The 10th and 9th centuries BCE saw the emergence of several territorial kingdoms in the southern Levant. Two Israelite kingdoms emerged: the Kingdom of Israel, which ruled over the areas of Samaria, Galilee, Sharon and parts of Transjordan, and had its capital for the most of its history in the city of Samaria, and the Kingdom of Judah, which controlled the Judaean Mountains, most of the Shfela, and the northern Naqab, and had its capital in Jerusalem. Three Canaanite kingdoms—Moab, Ammon, and Edom—began to arise in Transjordan at about the same period.

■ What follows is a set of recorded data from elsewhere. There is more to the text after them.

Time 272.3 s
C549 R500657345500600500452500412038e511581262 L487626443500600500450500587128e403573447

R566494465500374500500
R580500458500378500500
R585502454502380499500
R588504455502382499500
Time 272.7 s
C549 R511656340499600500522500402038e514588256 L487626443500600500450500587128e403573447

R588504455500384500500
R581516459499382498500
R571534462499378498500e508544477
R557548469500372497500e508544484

The urban development of Canaan lagged considerably behind that of Egypt and Mesopotamia and even that of Syria, where from 3,500 BCE a sizable city developed at Hamoukar. This city–which was conquered, probably by people coming from the Southern Iraqi city of Uruk–saw the first connections between Syria and Southern Iraq that some have suggested lie behind the biblical patriarchal traditions.
The Amorite people included the Hyksos who overran Egypt in the 17th century BCE and founded the Fifteenth Dynasty of Egypt in Avaris. Amorites were members of an ancient Semitic-speaking people who dominated the history of Mesopotamia, Syria, and Palestine, from about 2000-1600 BCE. In the oldest cuneiform sources [c. 2400-c. 2000 BCE], the Amorites were equated with the West; but their true place of origin was most likely Arabia, not Syria. They were troublesome nomads and were believed to be one of the causes of the downfall of the 3rd dynasty of Ur [c. 2112-c. 2004 BCE]

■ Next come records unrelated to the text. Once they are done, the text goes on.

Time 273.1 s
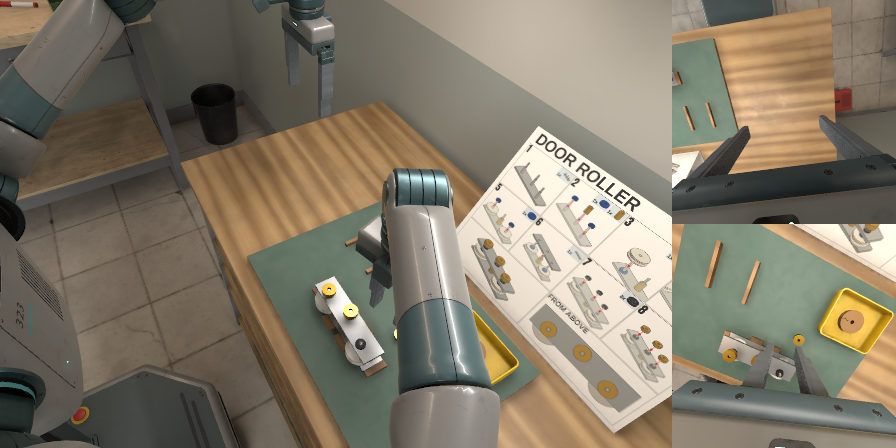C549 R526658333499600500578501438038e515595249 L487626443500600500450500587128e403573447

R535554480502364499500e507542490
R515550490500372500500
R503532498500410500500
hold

Urban development again began culminating in Early Bronze Age sites like Ebla–which by 2,300 BCE–was incorporated once again into the Empire of Sargon, and then Naram-Sin of Akkad [Biblical Accad]. The archives of Ebla show reference to a number of Biblical sites, including Hazor, Jerusalem, and also to Sodom and Gomorrah, mentioned in the patriarchal records. The Middle Bronze Age period that followed was initiated by the arrival of so called Amorites from Syria in Southern Iraq– a member of a seminomadic people living in Mesopotamia, Palestine, and Syria, in the 3rd millennium BCE, founders of the ancient city of Mari on the Euphrates and the first dynasty of Babylon. The Amorites arrival has been associated by some scholars with the arrival of Abraham’s family in Ur. There is serious question as to the actual historicity of Abraham, a very common name in Mesopotamia, early Israel, and today. His may be a representative family name.
The term “Amorites” is used in the Bible to refer to certain highland mountaineers who inhabited the land of Canaan, described in Genesis as descendants of Canaan, the son of Ham [Genesis 10:16].
This period saw the pinnacle of urban development in the area of Syria and Palestine. Archaeologists show that the chief state at this time was the city of Hazor, which may have been the capital of the region of Israel. This is also the period in which Semites began to appear in larger numbers in the Nile delta region of Egypt.